Teachers' retirement

Actuarially Reduced Benefits (ARB) retirement for teachers.

The Department for Education has issued serious concern about teachers who 'retire' under the ARB scheme and then continue at the same school after a notional day's break. There has to be a genuine cessation of employment for pension benefits to be paid. The notification is reproduced below. For a teacher to take ARB retirement, they have to resign and stop work. Schools should then take the normal steps to recruit to any ensuing post which may be available and should not agree to an arrangement for a teacher to just carry on teaching after one day's break. The Phased Retirement scheme is the appropriate one in such cases. Headteachers should contact Strategic HR on the contact details on the right for advice if required.

Early retirement for teachers with actuarial adjustment (ARB Retirement) - employer consent and certification for ‘in-service’ applications

The DfE has registered concern that employers may be certifying applications for early payment of benefits before normal pension age on an actuarially-adjusted basis (otherwise known as ARB) in circumstances where the person is not actually leaving the post.
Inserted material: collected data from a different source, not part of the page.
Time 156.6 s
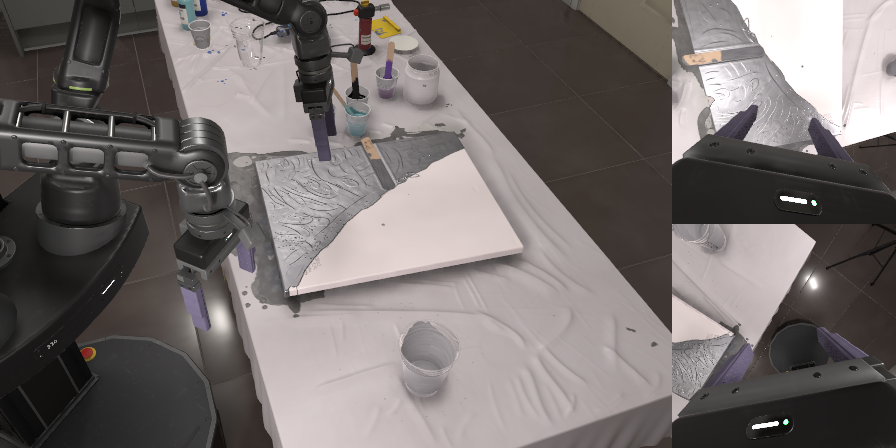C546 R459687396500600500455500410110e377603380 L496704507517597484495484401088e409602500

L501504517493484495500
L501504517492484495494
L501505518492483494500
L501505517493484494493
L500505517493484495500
It seems that employers may be certifying ARB applications on the basis that the person is arranging a token break in service (perhaps for as little as one day) and is immediately returning to (or continuing in) the same post. This would constitute an invalid certification for payment of ARB.
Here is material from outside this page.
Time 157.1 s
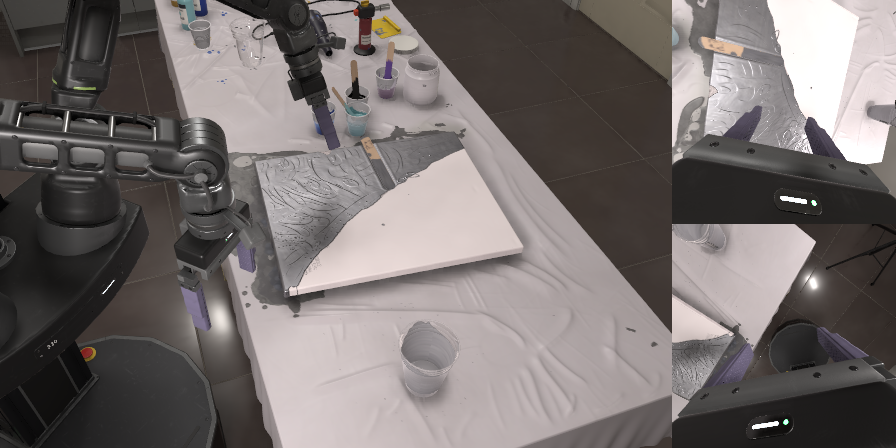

The ARB arrangements fall into two categories, but both are based on the premise that the person has left the employment (and that the employment ended after 29 March 2000).

There is nothing in the TP regulations that would negate a person’s entitlement to ARB if they took up a new post after as little as one day (a person has to be out of pensionable employment or excluded employment for any retirement benefit to be paid). The DfE recognises that an employer might, in the fullness of time, find it necessary to ask a person to return to the post if they have not succeeded in filling the vacancy. The nature of the consent requirement is such that it would not be right for an employer to certify an application for ‘in-service’ ARB when, in reality, the person is continuing in the same employment with no break in the contract (i.e. arranging a day (or few days) without pay or the person is arranging a nominal break whilst planning to immediately return to the same post.

The DfE suggests that, in these circumstances, the certification would be questionable and employers are asked to take care and ensure that applications for ‘in-service’ ARB are submitted only where there is a genuine cessation of employment.